On the one hand, like Cell, the CPU core, there is also the approach which is carved in the control type CPU core and the data type CPU core. As explained already, with Cell, while maintaining by the fact that the respective CPU core is made to specialize, small, it achieves the high performance.
By the way, perhaps, PPE of Cell, from the word, POWER instruction set interchangeability, it receives the impression of the rich core which pursues singles lead efficiency, but, really so is not.
A certain Intel authorized personnel from before the ISSCC announcing has grasped "concerning Cell summary, it had researched even inside the company. The PowerPC core of Cell thinks that it is not the CPU core which had that much high singles lead efficiency. It is different from Many-core which we think, essentially ", you say.
PPE, is not about SPE, but relatively it is the simple CPU core.

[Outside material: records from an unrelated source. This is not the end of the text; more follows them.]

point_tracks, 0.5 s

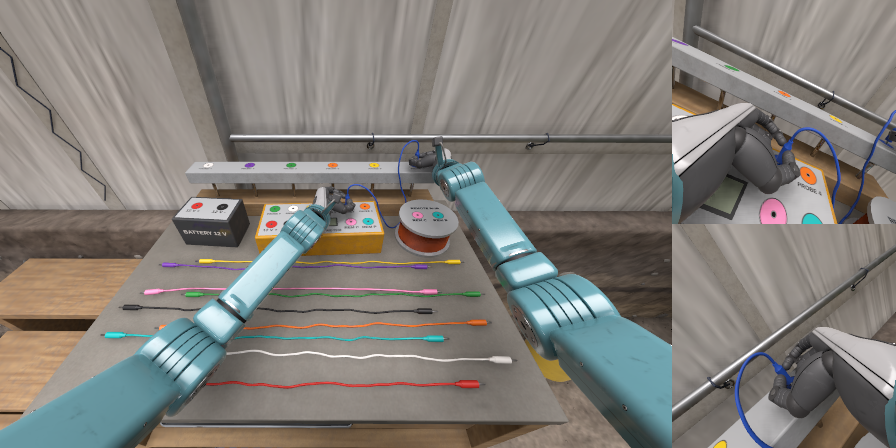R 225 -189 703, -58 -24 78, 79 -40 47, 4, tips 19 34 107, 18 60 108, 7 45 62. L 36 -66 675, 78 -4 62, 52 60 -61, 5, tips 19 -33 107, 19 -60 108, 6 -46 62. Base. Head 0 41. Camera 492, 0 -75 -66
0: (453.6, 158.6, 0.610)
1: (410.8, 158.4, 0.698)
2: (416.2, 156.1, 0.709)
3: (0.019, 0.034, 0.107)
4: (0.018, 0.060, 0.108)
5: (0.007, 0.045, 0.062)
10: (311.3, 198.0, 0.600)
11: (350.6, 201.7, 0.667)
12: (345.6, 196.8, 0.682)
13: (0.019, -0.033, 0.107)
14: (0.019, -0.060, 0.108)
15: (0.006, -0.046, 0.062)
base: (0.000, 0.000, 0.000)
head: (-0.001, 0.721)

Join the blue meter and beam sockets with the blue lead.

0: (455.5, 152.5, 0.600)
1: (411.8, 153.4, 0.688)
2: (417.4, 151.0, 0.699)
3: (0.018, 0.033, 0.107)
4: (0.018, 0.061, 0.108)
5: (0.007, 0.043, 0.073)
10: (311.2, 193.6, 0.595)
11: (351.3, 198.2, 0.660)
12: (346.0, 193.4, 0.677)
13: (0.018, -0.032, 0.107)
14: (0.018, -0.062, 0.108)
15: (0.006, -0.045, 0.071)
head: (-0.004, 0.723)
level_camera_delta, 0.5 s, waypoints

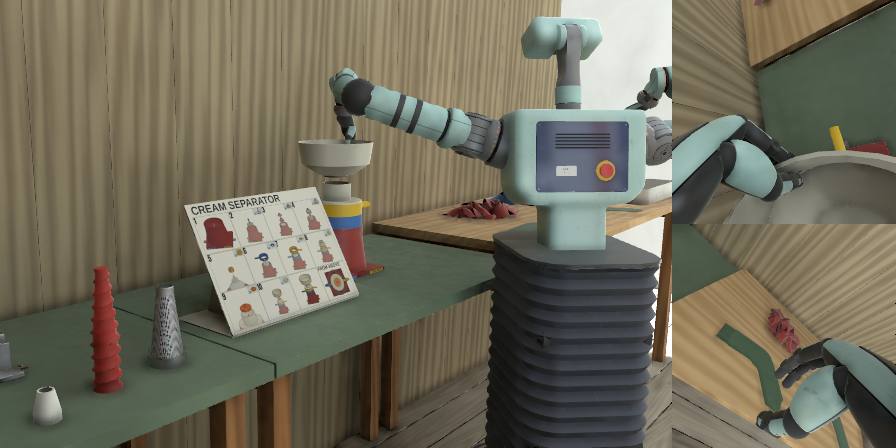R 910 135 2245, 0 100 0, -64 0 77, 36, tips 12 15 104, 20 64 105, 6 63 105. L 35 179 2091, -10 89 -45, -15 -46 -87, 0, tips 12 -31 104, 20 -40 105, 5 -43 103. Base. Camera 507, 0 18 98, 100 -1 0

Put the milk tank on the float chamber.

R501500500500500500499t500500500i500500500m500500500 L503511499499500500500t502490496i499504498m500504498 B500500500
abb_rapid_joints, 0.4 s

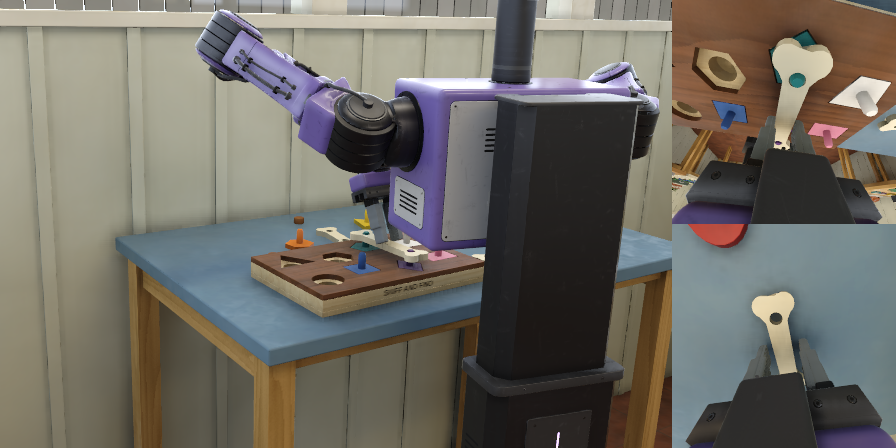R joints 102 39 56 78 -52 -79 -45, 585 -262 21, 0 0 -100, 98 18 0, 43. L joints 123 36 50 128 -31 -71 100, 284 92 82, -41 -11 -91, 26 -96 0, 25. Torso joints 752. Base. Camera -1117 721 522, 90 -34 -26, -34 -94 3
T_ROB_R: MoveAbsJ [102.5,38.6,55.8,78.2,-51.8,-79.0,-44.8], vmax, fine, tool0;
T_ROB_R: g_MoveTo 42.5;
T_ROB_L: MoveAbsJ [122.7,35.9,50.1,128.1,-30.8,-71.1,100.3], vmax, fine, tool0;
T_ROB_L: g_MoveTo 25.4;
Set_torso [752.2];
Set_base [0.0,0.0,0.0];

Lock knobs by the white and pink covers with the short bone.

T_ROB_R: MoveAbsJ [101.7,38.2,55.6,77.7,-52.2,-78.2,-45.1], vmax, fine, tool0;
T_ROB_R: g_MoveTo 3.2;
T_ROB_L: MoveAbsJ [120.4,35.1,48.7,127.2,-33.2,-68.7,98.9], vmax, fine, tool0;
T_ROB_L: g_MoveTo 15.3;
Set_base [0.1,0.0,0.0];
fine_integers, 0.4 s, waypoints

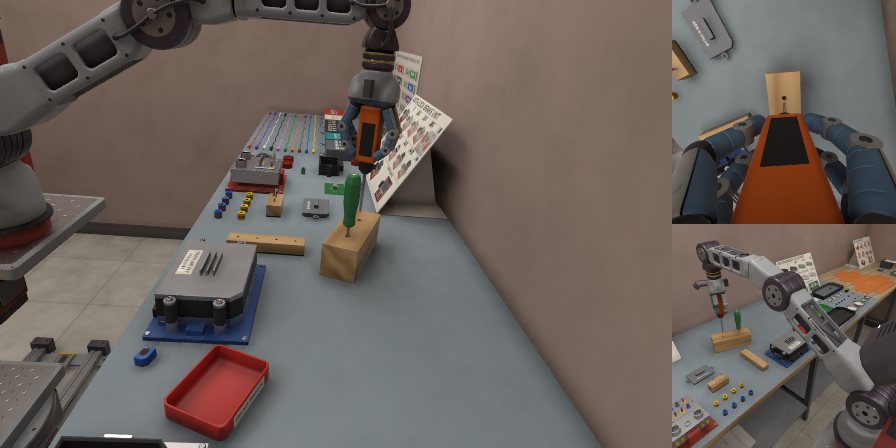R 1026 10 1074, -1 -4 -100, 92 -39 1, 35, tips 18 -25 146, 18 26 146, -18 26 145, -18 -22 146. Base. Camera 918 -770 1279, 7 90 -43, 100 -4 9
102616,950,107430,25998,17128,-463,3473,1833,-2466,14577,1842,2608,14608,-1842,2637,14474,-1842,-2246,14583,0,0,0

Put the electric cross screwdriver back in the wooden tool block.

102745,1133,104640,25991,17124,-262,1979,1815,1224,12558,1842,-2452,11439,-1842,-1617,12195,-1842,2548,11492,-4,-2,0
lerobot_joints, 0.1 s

With CPU of in order type execution, you do not take either the technique of レジスタリネーミング and the like. It seems like PowerPC 970, when you compare with leading edge CPU, control system is simplified. In case of Cell, as for PPE the allotment etc. of task which can send OS thing and vis-a-vis SPE you take charge of the control. In other words, processor power is taken to also SPE control. Like Intel, it is not the case that you suppose that the existing application which requires singles lead efficiency with this core can be sent.
This difference is presumed that it has come from the difference of the standpoint, Cell which is started from Intel and zero which are bound in succession of existing software property. Does again constructing also the ecosystem of the software from zero radical reform could designate with Cell, as prerequisite. This is visible, as become the big strength of Cell. Though, perhaps even with Cell the constitution which it is raises singles lead efficiency with the CPU core for control more as rich, possibility. In addition, to Intel, to pull out efficiency with ヘテロジニアスマルチコア, correspondence of considerable level of software side becomes necessary.